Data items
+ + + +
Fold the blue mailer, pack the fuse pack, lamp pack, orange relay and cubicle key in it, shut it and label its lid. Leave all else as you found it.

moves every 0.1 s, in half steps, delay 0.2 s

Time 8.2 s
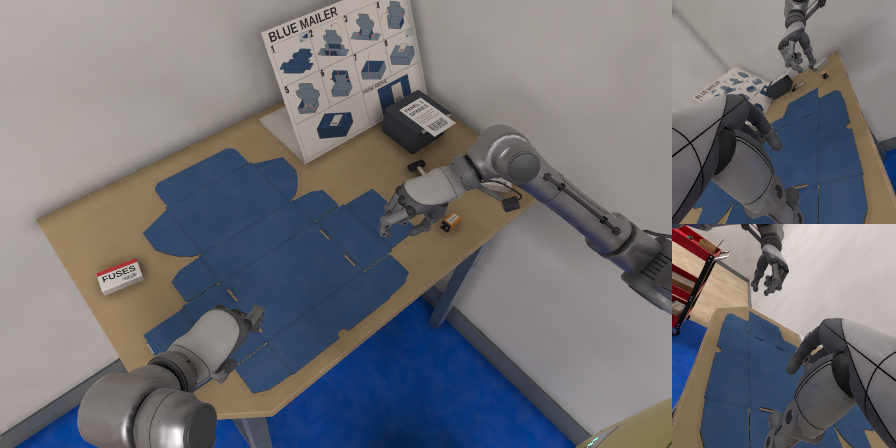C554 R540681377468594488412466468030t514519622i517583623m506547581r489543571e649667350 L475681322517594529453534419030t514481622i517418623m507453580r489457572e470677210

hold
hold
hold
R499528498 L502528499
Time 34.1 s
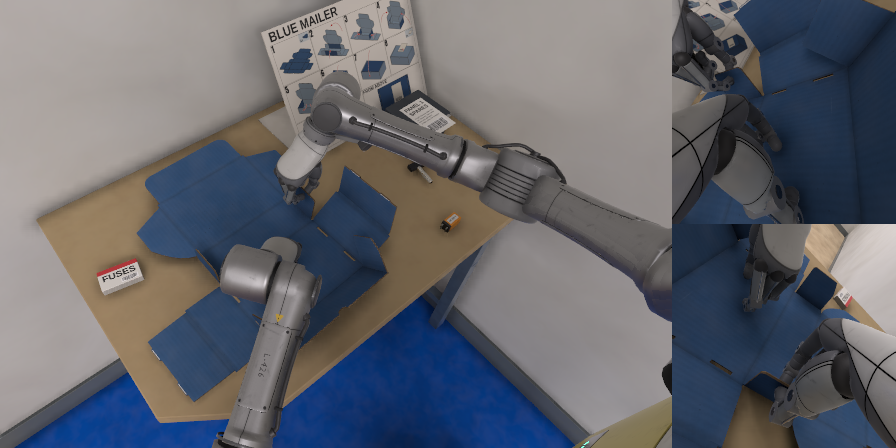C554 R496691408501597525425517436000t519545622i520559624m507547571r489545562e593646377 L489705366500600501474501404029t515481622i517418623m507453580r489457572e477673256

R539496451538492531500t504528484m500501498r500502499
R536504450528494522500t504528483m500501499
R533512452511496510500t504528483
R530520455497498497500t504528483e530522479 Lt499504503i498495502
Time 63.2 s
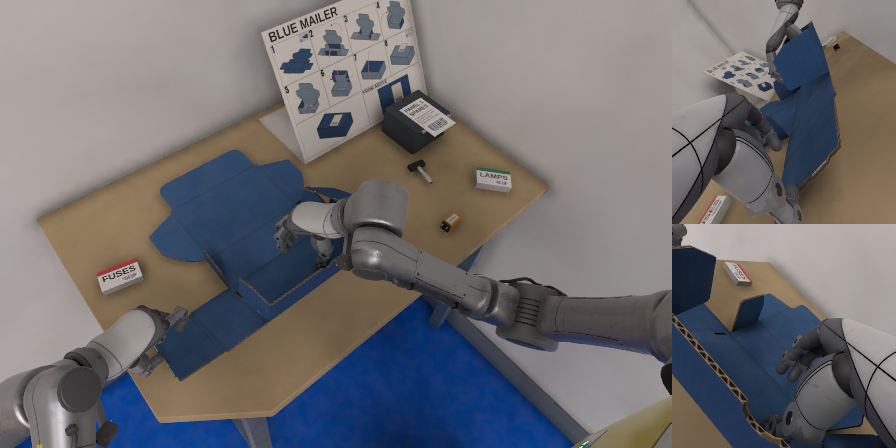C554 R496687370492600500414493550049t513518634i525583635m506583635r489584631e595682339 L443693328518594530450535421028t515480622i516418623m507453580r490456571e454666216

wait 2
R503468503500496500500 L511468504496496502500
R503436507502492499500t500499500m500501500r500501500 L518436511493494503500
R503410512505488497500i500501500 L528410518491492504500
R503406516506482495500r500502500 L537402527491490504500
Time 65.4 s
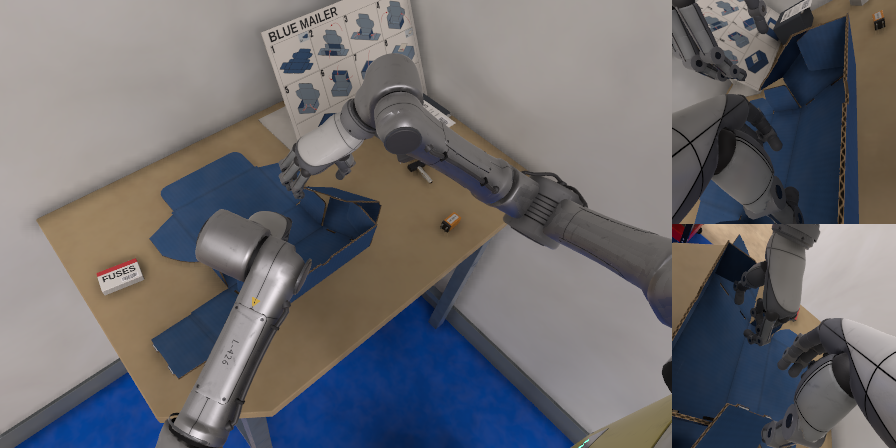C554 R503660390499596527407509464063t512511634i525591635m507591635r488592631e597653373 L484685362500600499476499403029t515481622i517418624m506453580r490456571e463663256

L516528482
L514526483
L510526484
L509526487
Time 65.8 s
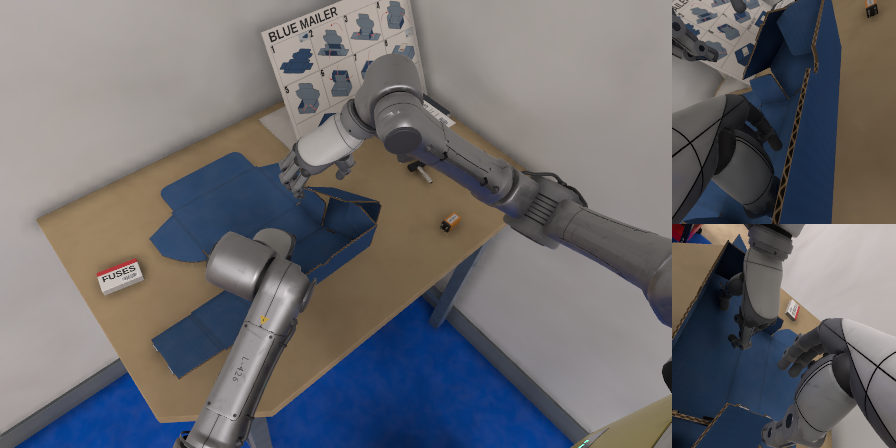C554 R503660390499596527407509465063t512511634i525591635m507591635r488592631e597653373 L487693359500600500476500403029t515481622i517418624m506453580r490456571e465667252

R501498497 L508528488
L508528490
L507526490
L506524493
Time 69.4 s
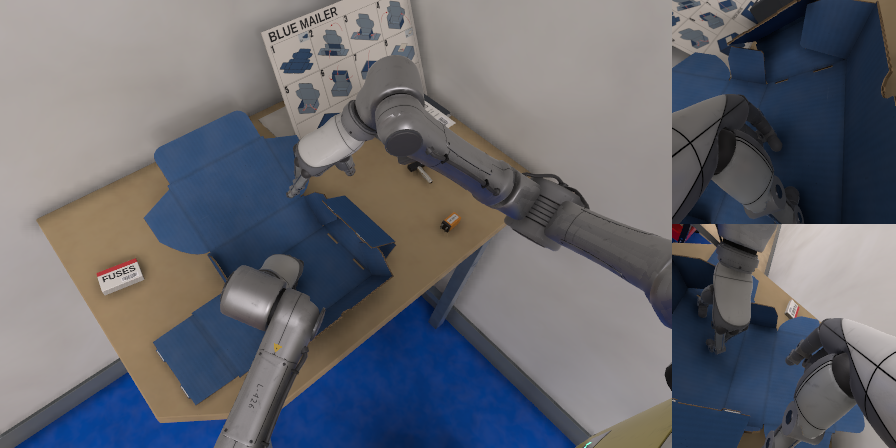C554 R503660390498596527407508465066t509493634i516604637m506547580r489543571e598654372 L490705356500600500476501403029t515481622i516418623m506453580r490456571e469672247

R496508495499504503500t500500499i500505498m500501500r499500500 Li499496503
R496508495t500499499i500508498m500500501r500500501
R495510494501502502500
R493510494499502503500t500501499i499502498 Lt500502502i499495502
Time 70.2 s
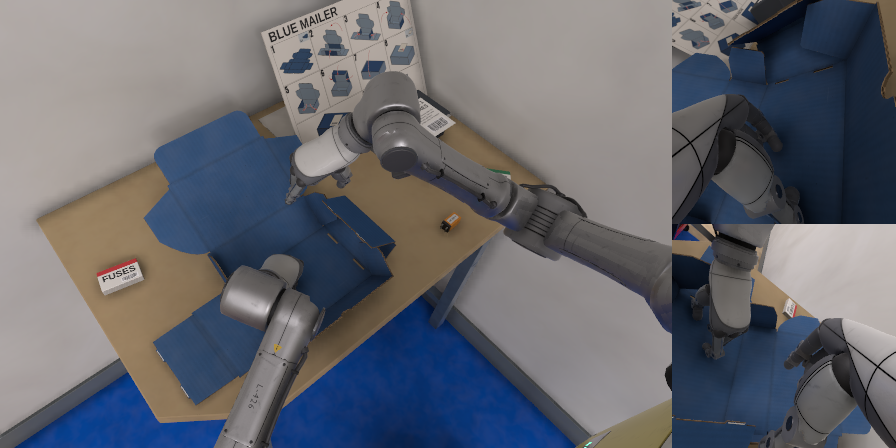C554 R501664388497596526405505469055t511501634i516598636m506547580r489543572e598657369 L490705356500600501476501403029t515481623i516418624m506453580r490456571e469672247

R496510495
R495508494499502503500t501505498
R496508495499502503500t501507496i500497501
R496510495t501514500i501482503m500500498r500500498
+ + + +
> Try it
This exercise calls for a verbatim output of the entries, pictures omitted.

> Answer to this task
Fold the blue mailer, pack the fuse pack, lamp pack, orange relay and cubicle key in it, shut it and label its lid. Leave all else as you found it.

moves every 0.1 s, in half steps, delay 0.2 s

Time 8.2 s
C554 R540681377468594488412466468030t514519622i517583623m506547581r489543571e649667350 L475681322517594529453534419030t514481622i517418623m507453580r489457572e470677210

hold
hold
hold
R499528498 L502528499
Time 34.1 s
C554 R496691408501597525425517436000t519545622i520559624m507547571r489545562e593646377 L489705366500600501474501404029t515481622i517418623m507453580r489457572e477673256

R539496451538492531500t504528484m500501498r500502499
R536504450528494522500t504528483m500501499
R533512452511496510500t504528483
R530520455497498497500t504528483e530522479 Lt499504503i498495502
Time 63.2 s
C554 R496687370492600500414493550049t513518634i525583635m506583635r489584631e595682339 L443693328518594530450535421028t515480622i516418623m507453580r490456571e454666216

wait 2
R503468503500496500500 L511468504496496502500
R503436507502492499500t500499500m500501500r500501500 L518436511493494503500
R503410512505488497500i500501500 L528410518491492504500
R503406516506482495500r500502500 L537402527491490504500
Time 65.4 s
C554 R503660390499596527407509464063t512511634i525591635m507591635r488592631e597653373 L484685362500600499476499403029t515481622i517418624m506453580r490456571e463663256

L516528482
L514526483
L510526484
L509526487
Time 65.8 s
C554 R503660390499596527407509465063t512511634i525591635m507591635r488592631e597653373 L487693359500600500476500403029t515481622i517418624m506453580r490456571e465667252

R501498497 L508528488
L508528490
L507526490
L506524493
Time 69.4 s
C554 R503660390498596527407508465066t509493634i516604637m506547580r489543571e598654372 L490705356500600500476501403029t515481622i516418623m506453580r490456571e469672247

R496508495499504503500t500500499i500505498m500501500r499500500 Li499496503
R496508495t500499499i500508498m500500501r500500501
R495510494501502502500
R493510494499502503500t500501499i499502498 Lt500502502i499495502
Time 70.2 s
C554 R501664388497596526405505469055t511501634i516598636m506547580r489543572e598657369 L490705356500600501476501403029t515481623i516418624m506453580r490456571e469672247

R496510495
R495508494499502503500t501505498
R496508495499502503500t501507496i500497501
R496510495t501514500i501482503m500500498r500500498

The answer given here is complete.